If Isabelle needed help, she’d never admit it. And if she’d done something wrong, he couldn’t ignore it.
Simple enough, but he felt like biting someone’s head off by the time he got out of the car and stalked toward the judge’s house. He wanted to slam the door open and yell at everyone in sight, but it wasn’t his home, and his people hadn’t done anything wrong.
Mary was waiting for him as soon as he hit the basement stairs. “Did you really approve this night out for Veronica?” she snapped.
“Yes.”
“Why?” Her tone suggested he’d lost his mind, and she was about to help him find it.

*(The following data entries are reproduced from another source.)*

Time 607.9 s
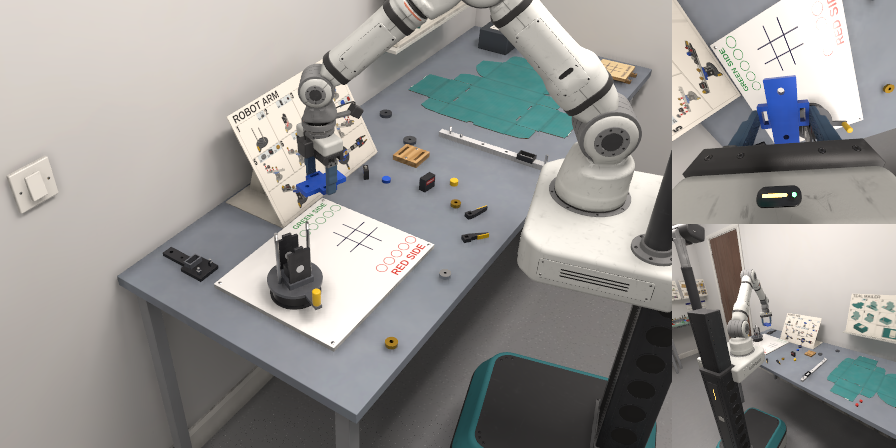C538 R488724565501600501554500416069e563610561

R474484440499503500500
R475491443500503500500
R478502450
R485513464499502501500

“Veronica didn’t have to come here. We can’t keep her prisoner. And it’s not like she wants to go to the state fair. It’s a private residence within shouting distance of our base. It shouldn’t be difficult.”
Mary was about to argue with him. He could see that as clearly as if she’d said it, but eventually she closed her mouth and nodded. “Okay. Fine. Who are you sending over?”
“You.”
“Me?” she screeched.
“I’m going, too.”
“What the hell, Tom? We’ve got twelve additional people here now, and this is a job for a first-year deputy.”

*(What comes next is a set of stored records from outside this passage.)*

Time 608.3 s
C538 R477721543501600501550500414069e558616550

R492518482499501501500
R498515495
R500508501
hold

He couldn’t tell her that the real reason was that he wanted to spy on Isabelle. He also couldn’t tell Mary that he wanted her to meet Jill. She’d dig in her heels and tell him to mind his own business. She was always telling him to mind his own business; he never did. “Those guys need all their attention on the courthouse. We know how to pace ourselves. You can sleep in the next day if you need to.”

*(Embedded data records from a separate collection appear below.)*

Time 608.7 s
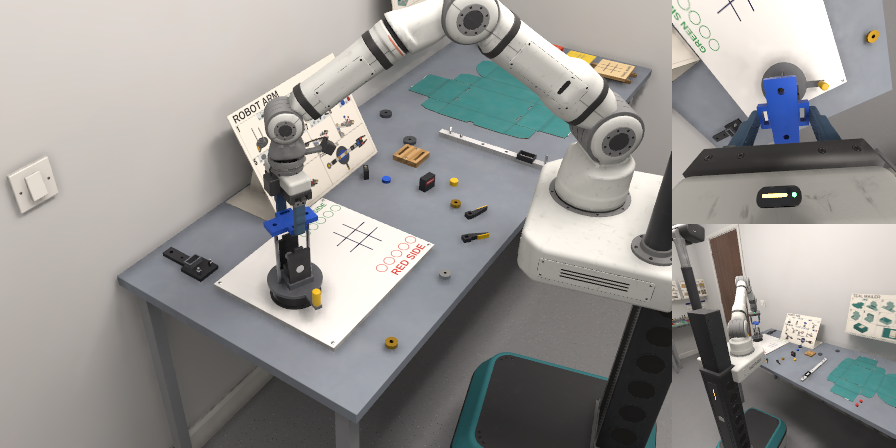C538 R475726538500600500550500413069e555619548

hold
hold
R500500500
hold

“I don’t need to sleep in!” she growled before stomping up the stairs. That was the end of the discussion. Good.
They’d debriefed in the meeting room after court had adjourned, but that didn’t mean there weren’t twenty emails waiting for him. So far there’d been no activity at the judge’s place, and Stevenson hadn’t been spotted in Jackson or Boise or anywhere in between.
Tom wrote an update for his chief, laying out his plan to feed only the smallest bits of information to the press so as not to inspire any of the defendant’s sympathizers. Then he sent an email to his team with a few more specifics about tomorrow’s detail, requested an expedited review of the letter from the consulting psychiatrist and was finally ready to turn in at eleven.
But he had something else to look into.
He’d considered taking a long-range photo of Isabelle and feeding it into a reverse image search, but if she’d kept a low profile for the past fourteen years, it probably wouldn’t pan out. No point stepping that far over the line into invading her privacy. He’d also considered that he could’ve lifted some small piece of garbage from her trash to get her fingerprints, but that felt even more wrong. He really wanted to leave a moral pathway open to sleeping with her.